Mais voilà, mais voilà
Qu’un soir au cinérama
Au ciné en longueur
Sur l’écran exhibiteur
Une femme un serpent
Une chatte mollement
Etendue plus que nue
T’a ému
Cette femme plus que nature
En couleurs plus que pures
Cette roulure sans pelure
Qui roulait en voiture
Cette glue, ce serpent
Cette chatte mollement
S’est glissée, s’est lovée
Au creux de ta peau Léon
Tu l’as dans la peau Léon
Tu l’as dans la peau Léon
Tu l’as dans la peau Léon
Léon, Léon, Léon, Léon

Depuis tu prends des airs rêveurs, Léon
Pourquoi mon Léon?
T’es plus mon Léon
Pour une étoile dont la peau
N’est qu’un rayon, un halo
Nébuleuse vapeur sans chaleur
J’aurai ta peau Léon
J’aurai ta peau Léon
J’aurai ta peau Léon
Léon, Léon, Léon, Léon

Ce fut voluptueusement,
Sans cri, ni geste, ni adieu
Qu’tu basculas dans le néant
Tu n’auras pas vécu bien vieux
C’n’était qu’une p’tite écorchure
Sur la peau de ta figure
Que tu te fis au rasoir,
J’l’avais mouillée de curare
J’ai eu ta peau Léon
J’ai eu ta peau Léon
J’ai eu ta peau Léon
Léon, Léon, Léon, Léon.

Serge Rezvani (né en 1928). La peau Léon (vers 1962)

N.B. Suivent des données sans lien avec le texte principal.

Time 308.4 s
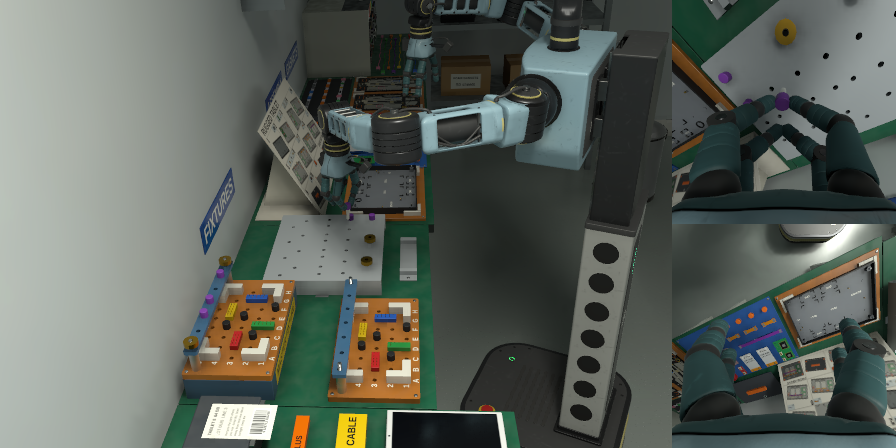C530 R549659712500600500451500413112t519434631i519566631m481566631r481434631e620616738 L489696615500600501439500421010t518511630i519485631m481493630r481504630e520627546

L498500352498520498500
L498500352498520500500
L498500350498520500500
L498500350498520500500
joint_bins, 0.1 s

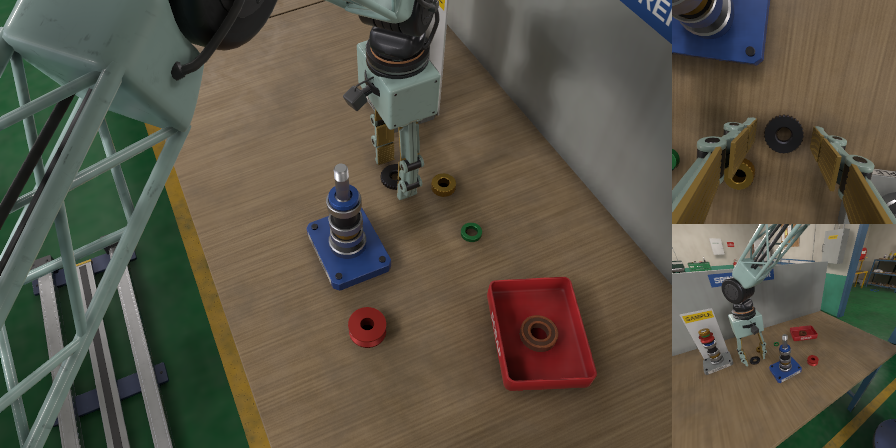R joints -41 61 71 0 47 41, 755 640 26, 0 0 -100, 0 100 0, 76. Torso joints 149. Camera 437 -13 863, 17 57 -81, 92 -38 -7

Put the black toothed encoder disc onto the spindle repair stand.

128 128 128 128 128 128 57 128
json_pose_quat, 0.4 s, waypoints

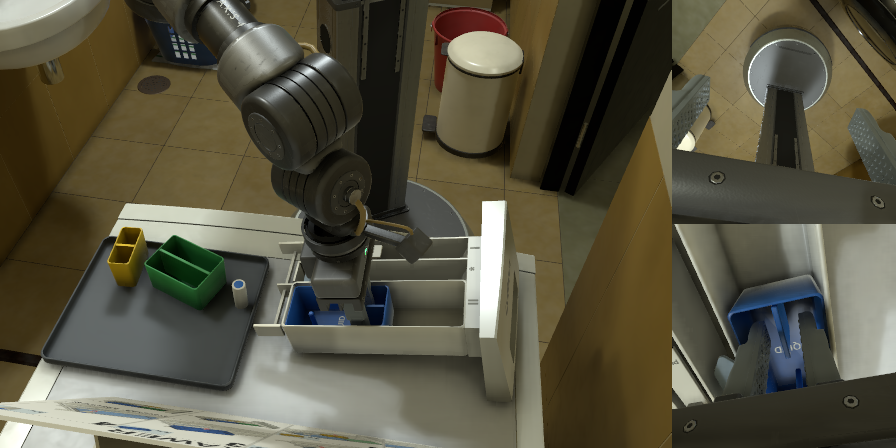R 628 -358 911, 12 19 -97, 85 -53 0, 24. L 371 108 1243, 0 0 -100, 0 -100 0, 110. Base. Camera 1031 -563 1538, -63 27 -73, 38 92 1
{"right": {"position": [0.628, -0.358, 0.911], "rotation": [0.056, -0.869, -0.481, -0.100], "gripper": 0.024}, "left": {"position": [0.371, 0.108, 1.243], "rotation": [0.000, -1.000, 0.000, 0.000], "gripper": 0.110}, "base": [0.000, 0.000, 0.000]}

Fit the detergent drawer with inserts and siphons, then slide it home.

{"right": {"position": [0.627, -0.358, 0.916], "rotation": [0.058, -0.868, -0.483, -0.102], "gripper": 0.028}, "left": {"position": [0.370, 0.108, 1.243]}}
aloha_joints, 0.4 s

Estranha forma de vida • Maria João & Aki Takase

5 Mai 2025

Le fameux Estranha forma de vida d’Amália Rodrigues, repris en concert par deux musiciennes de jazz en 1988 : la chanteuse portugaise Maria João et la pianiste japonaise Aki Takase.

Maria João (née en 1956) & Aki Takase [高瀬アキ] (née en 1948)Estranha forma de vida. Amália Rodrigues, paroles ; Alfredo Marceneiro, musique (Fado Bailado).
Maria João, chant ; Aki Takase, piano.
Enregistrement public : Leverkusen (Allemagne), Forum, 24 octobre 1987.
Extrait de l’album Looking for love : Live at the Leverkusen jazz festival / Maria João, Aki Takase. Allemagne, Enja records, ℗ 1988.

Foi por vontade de Deus
Que eu vivo nesta ansiedade
Que todos os ais são meus,
Que é toda a minha saudade
Foi por vontade de Deus.

C’est Dieu qui a voulu
Que je vive dans cette inquiétude
Que toutes les plaintes soient miennes
Que toute la saudade soit mienne
C’est Dieu qui l’a voulu.
Que estranha forma de vida
Tem este meu coração
Vive de vida perdida
Quem lhe daria o condão?
Que estranha forma de vida.

Étrange façon de vivre
Que celle de mon cœur :
Vivre une vie d’égarement,
Être sans emprise sur soi-même,
Étrange façon de vivre.
Coração independente
Coração que não comando
Vives perdido entre a gente
Teimosamente sangrando
Coração independente.

Cœur indépendant,
Cœur désobéissant,
Tu vis perdu dans le monde,
Tu saignes, obstinément,
Cœur indépendant.
Eu não te acompanho mais
Para, deixa de bater
Se não sabes onde vais,
Porque teimas em correr?
Eu não te acompanho mais.

Je ne t’accompagne plus.
Arrête-toi, cesse de battre.
Si tu ne sais pas où tu vas
Pourquoi t’obstiner à courir ?
Moi, je ne t’accompagne plus.

Amália Rodrigues (1920-1999). Estranha forma de vida (19??).
Amália Rodrigues (1920-1999). Étrange façon de vivre, traduit de Estranha forma de vida (19??), par L. & L.